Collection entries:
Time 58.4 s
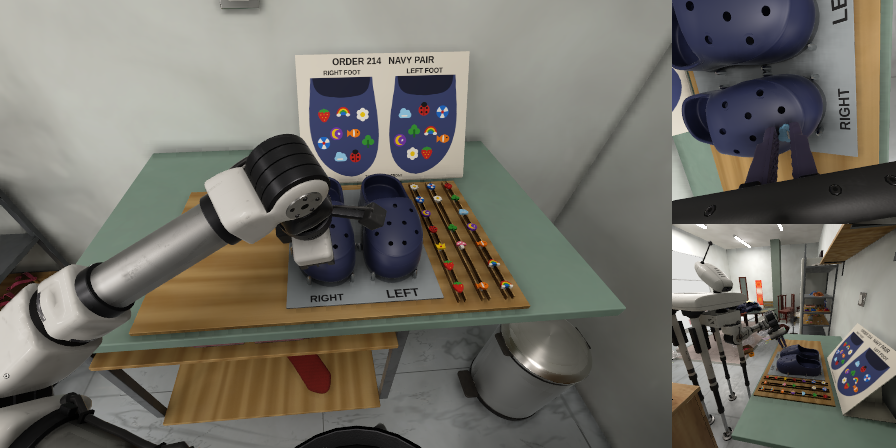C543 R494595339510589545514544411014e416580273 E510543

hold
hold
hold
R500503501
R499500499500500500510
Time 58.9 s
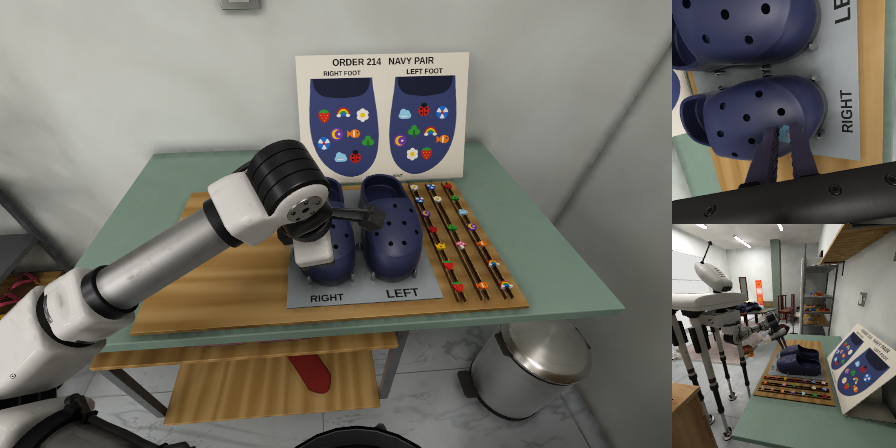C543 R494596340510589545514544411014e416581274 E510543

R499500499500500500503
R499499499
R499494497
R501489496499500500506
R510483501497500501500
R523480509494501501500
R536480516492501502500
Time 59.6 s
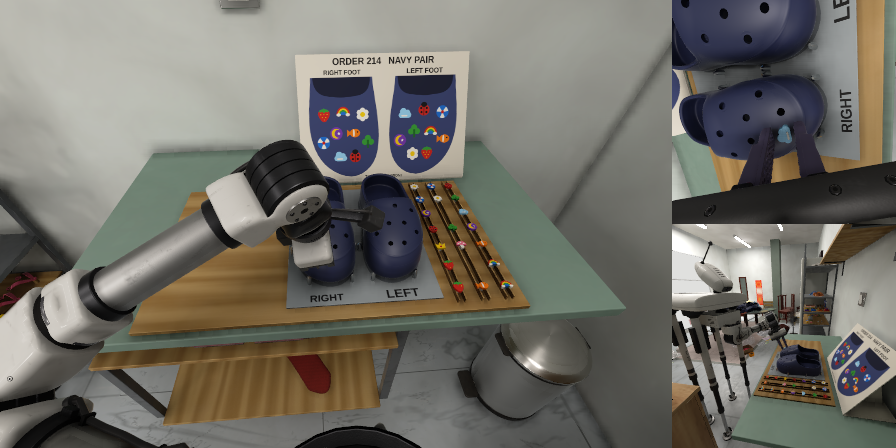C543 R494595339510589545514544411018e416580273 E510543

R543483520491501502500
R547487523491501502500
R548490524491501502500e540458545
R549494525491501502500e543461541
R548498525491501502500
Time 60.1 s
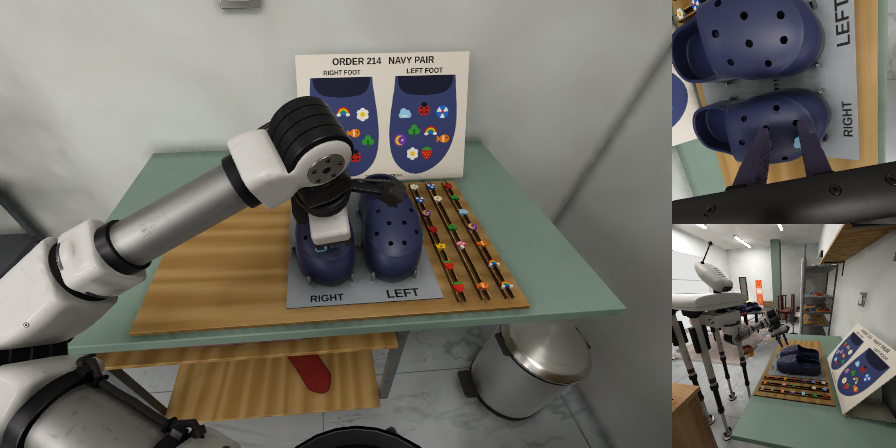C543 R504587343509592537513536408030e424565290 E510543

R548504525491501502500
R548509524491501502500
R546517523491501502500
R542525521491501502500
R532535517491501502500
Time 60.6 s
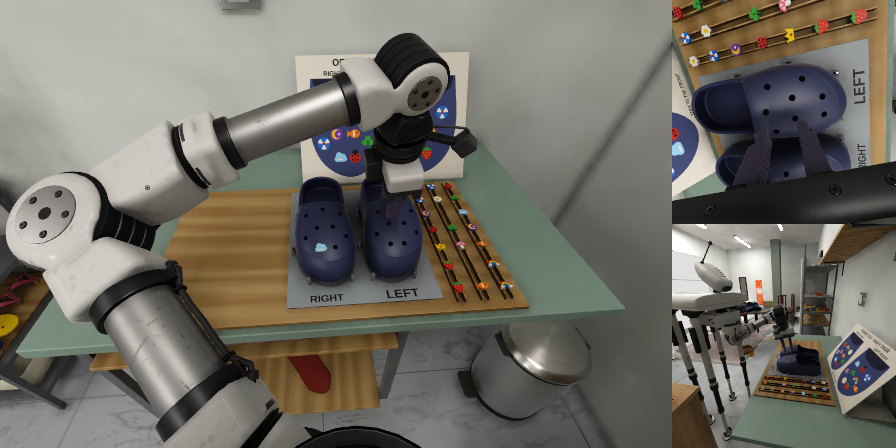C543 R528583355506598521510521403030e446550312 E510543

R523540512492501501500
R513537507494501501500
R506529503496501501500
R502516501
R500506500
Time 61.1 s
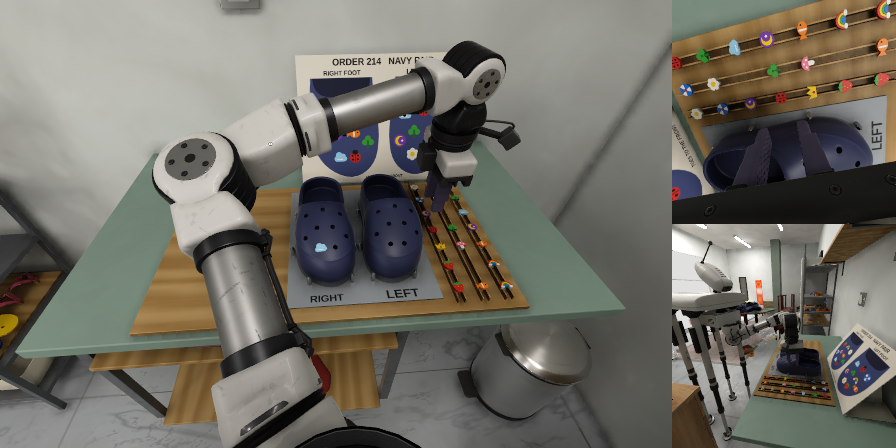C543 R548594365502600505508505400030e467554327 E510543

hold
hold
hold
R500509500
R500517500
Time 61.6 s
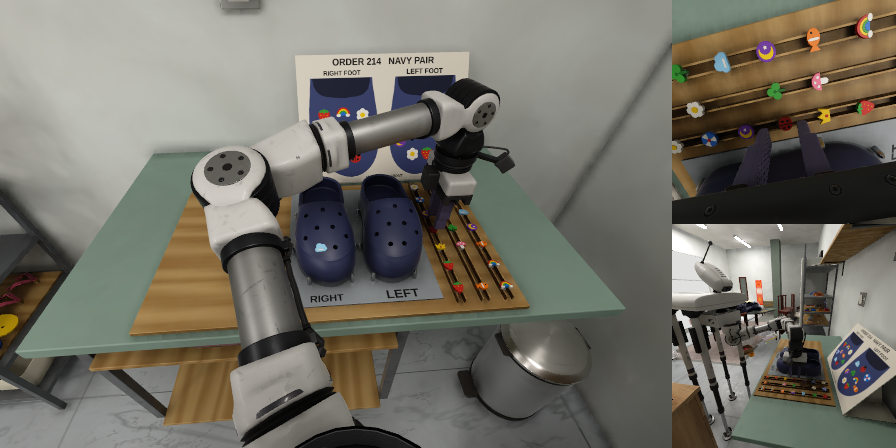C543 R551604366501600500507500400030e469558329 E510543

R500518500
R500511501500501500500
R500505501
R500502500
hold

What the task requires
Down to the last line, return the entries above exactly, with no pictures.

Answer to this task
Time 58.4 s
C543 R494595339510589545514544411014e416580273 E510543

hold
hold
hold
R500503501
R499500499500500500510
Time 58.9 s
C543 R494596340510589545514544411014e416581274 E510543

R499500499500500500503
R499499499
R499494497
R501489496499500500506
R510483501497500501500
R523480509494501501500
R536480516492501502500
Time 59.6 s
C543 R494595339510589545514544411018e416580273 E510543

R543483520491501502500
R547487523491501502500
R548490524491501502500e540458545
R549494525491501502500e543461541
R548498525491501502500
Time 60.1 s
C543 R504587343509592537513536408030e424565290 E510543

R548504525491501502500
R548509524491501502500
R546517523491501502500
R542525521491501502500
R532535517491501502500
Time 60.6 s
C543 R528583355506598521510521403030e446550312 E510543

R523540512492501501500
R513537507494501501500
R506529503496501501500
R502516501
R500506500
Time 61.1 s
C543 R548594365502600505508505400030e467554327 E510543

hold
hold
hold
R500509500
R500517500
Time 61.6 s
C543 R551604366501600500507500400030e469558329 E510543

R500518500
R500511501500501500500
R500505501
R500502500
hold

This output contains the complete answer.